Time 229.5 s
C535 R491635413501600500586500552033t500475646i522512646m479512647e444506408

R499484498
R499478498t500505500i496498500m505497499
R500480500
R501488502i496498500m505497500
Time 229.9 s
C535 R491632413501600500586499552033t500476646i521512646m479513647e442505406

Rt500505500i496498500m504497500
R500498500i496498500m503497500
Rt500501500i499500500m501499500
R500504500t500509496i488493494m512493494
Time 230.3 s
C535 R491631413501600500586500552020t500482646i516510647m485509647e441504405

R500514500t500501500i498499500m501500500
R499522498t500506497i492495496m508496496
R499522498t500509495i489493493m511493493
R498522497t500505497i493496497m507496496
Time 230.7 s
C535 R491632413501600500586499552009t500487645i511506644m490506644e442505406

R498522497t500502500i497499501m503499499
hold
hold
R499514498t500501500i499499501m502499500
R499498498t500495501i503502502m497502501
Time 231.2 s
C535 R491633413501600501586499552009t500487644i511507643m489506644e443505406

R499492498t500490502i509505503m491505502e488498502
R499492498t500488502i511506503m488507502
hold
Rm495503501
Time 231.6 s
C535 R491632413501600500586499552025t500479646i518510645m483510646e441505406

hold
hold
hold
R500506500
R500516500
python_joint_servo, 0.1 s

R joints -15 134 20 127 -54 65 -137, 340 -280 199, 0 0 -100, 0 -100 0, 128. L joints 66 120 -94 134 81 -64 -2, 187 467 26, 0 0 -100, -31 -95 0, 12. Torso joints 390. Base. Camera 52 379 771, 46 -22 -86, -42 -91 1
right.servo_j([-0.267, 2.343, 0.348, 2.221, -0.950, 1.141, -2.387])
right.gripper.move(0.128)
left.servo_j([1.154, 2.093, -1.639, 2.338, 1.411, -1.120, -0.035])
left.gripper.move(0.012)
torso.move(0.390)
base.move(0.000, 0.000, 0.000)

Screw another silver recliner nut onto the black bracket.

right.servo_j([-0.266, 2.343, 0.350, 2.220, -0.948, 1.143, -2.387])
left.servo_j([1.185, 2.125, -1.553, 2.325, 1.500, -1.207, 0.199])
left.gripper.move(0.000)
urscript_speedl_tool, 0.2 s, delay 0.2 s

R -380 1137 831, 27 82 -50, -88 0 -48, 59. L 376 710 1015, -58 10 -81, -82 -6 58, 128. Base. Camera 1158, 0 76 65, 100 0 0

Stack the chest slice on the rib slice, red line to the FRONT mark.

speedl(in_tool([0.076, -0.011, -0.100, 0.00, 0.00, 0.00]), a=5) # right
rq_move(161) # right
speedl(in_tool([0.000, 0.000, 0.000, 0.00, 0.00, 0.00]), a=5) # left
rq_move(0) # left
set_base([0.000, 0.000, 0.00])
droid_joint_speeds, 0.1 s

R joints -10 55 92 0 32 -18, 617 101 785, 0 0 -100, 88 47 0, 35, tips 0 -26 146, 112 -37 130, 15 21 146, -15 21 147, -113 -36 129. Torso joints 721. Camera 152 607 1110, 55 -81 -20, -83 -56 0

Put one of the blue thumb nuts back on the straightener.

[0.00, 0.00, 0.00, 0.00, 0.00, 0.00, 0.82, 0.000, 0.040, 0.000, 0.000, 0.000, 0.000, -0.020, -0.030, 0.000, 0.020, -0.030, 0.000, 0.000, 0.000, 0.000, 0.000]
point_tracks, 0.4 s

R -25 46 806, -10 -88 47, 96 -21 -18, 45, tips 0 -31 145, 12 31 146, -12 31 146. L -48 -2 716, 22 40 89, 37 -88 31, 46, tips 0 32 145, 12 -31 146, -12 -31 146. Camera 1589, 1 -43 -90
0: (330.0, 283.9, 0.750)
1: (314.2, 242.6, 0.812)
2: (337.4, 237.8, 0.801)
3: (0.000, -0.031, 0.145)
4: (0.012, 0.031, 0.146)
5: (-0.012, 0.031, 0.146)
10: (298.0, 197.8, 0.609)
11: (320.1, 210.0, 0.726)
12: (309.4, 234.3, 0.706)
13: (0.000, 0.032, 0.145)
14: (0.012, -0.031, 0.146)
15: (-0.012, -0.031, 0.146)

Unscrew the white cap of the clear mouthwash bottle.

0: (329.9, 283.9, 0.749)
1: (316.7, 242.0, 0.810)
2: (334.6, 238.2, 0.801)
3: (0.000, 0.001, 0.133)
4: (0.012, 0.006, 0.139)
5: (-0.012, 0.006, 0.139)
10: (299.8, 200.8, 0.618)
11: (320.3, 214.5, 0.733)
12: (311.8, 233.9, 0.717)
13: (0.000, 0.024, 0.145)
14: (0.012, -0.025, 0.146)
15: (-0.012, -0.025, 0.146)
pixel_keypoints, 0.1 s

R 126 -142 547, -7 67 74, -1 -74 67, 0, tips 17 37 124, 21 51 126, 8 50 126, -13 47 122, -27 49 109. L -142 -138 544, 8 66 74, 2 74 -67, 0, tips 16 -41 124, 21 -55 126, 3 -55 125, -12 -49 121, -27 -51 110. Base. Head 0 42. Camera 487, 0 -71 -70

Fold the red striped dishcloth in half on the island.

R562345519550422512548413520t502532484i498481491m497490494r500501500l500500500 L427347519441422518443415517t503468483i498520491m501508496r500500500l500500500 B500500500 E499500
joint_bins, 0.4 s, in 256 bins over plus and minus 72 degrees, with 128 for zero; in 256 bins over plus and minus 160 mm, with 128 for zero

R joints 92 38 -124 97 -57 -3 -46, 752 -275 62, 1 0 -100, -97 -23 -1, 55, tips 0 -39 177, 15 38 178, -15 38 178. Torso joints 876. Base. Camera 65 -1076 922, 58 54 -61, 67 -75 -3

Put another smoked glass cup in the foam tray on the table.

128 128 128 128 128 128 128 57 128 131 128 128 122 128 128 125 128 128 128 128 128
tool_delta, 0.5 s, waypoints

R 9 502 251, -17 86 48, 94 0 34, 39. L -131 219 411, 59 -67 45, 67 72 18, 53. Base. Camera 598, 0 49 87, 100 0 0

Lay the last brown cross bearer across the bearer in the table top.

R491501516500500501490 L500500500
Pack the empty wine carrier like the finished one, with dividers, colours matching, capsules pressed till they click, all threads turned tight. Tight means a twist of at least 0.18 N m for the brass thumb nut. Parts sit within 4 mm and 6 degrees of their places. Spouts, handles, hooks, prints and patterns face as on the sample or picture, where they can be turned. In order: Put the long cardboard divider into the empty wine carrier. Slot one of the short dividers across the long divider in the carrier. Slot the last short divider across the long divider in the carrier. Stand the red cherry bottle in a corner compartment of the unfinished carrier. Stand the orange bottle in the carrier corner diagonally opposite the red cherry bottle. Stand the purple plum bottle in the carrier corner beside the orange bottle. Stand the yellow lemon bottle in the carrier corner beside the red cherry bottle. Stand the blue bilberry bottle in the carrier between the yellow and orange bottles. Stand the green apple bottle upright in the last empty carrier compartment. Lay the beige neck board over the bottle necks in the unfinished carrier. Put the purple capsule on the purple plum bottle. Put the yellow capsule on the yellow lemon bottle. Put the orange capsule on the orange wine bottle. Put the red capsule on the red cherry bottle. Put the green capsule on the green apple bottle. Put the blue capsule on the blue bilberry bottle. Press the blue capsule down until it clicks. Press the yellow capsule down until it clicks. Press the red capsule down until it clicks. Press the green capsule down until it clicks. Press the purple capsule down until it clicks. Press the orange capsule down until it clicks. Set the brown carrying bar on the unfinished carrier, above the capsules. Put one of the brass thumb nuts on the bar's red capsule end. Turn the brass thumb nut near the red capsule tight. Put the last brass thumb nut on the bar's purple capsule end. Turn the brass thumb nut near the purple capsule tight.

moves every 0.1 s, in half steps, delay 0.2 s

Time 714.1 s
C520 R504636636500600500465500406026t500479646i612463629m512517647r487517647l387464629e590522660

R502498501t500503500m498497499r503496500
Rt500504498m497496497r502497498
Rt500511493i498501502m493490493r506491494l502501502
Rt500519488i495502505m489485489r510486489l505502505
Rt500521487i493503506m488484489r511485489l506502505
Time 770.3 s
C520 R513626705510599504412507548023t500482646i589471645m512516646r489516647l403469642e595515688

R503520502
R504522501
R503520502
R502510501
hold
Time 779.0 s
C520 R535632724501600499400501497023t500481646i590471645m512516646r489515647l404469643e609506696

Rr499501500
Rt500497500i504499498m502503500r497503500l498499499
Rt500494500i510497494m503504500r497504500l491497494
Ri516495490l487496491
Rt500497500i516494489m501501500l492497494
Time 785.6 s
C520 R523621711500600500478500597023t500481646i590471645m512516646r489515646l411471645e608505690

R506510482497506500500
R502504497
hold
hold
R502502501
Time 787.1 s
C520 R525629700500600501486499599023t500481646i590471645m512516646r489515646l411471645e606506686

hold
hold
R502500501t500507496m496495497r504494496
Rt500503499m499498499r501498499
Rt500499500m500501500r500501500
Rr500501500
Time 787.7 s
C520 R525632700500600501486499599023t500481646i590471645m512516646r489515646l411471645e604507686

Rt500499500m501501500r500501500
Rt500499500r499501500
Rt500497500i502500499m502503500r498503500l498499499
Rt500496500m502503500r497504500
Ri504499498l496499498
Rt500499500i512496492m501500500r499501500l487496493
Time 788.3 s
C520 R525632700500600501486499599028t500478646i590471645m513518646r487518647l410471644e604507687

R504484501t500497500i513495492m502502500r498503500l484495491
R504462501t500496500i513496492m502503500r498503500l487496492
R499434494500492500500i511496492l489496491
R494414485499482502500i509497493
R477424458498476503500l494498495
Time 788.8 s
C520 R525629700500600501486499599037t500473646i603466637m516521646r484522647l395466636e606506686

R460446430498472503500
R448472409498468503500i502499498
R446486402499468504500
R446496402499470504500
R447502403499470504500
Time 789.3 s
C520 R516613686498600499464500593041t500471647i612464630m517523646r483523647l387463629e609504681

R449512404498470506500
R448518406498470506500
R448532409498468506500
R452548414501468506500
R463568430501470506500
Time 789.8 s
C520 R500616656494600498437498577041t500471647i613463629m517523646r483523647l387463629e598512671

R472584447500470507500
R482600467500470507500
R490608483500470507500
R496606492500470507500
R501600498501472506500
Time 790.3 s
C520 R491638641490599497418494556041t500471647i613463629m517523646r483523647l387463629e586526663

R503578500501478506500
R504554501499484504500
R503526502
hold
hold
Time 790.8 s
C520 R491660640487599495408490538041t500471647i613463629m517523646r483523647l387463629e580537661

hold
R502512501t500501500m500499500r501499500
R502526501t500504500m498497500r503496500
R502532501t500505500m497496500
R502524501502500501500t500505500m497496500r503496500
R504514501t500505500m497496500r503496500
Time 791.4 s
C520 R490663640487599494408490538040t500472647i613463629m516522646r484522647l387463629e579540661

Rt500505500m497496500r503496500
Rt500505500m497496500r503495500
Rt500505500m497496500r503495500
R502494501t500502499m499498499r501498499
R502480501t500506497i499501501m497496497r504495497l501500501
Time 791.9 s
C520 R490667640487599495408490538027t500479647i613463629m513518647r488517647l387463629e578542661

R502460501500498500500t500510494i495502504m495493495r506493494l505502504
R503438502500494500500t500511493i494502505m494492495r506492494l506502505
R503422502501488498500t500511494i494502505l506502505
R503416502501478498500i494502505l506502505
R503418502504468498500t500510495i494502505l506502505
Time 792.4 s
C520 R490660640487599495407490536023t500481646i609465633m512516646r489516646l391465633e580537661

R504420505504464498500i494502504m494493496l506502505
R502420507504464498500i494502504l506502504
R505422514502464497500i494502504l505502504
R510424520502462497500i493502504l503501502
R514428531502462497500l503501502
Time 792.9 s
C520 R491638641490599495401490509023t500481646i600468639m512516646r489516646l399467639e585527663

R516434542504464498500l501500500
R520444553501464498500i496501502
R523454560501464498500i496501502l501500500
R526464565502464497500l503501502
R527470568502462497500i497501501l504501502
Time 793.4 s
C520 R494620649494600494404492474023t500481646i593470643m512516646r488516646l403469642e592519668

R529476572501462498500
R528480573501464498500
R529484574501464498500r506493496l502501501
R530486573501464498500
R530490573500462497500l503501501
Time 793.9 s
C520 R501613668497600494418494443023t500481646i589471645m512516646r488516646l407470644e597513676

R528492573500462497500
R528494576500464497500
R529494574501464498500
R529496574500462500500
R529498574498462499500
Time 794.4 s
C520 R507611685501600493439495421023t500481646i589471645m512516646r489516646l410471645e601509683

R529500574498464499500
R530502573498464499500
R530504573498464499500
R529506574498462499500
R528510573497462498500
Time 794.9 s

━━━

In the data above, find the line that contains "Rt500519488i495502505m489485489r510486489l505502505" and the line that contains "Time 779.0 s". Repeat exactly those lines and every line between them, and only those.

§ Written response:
Rt500519488i495502505m489485489r510486489l505502505
Rt500521487i493503506m488484489r511485489l506502505
Time 770.3 s
C520 R513626705510599504412507548023t500482646i589471645m512516646r489516647l403469642e595515688

R503520502
R504522501
R503520502
R502510501
hold
Time 779.0 s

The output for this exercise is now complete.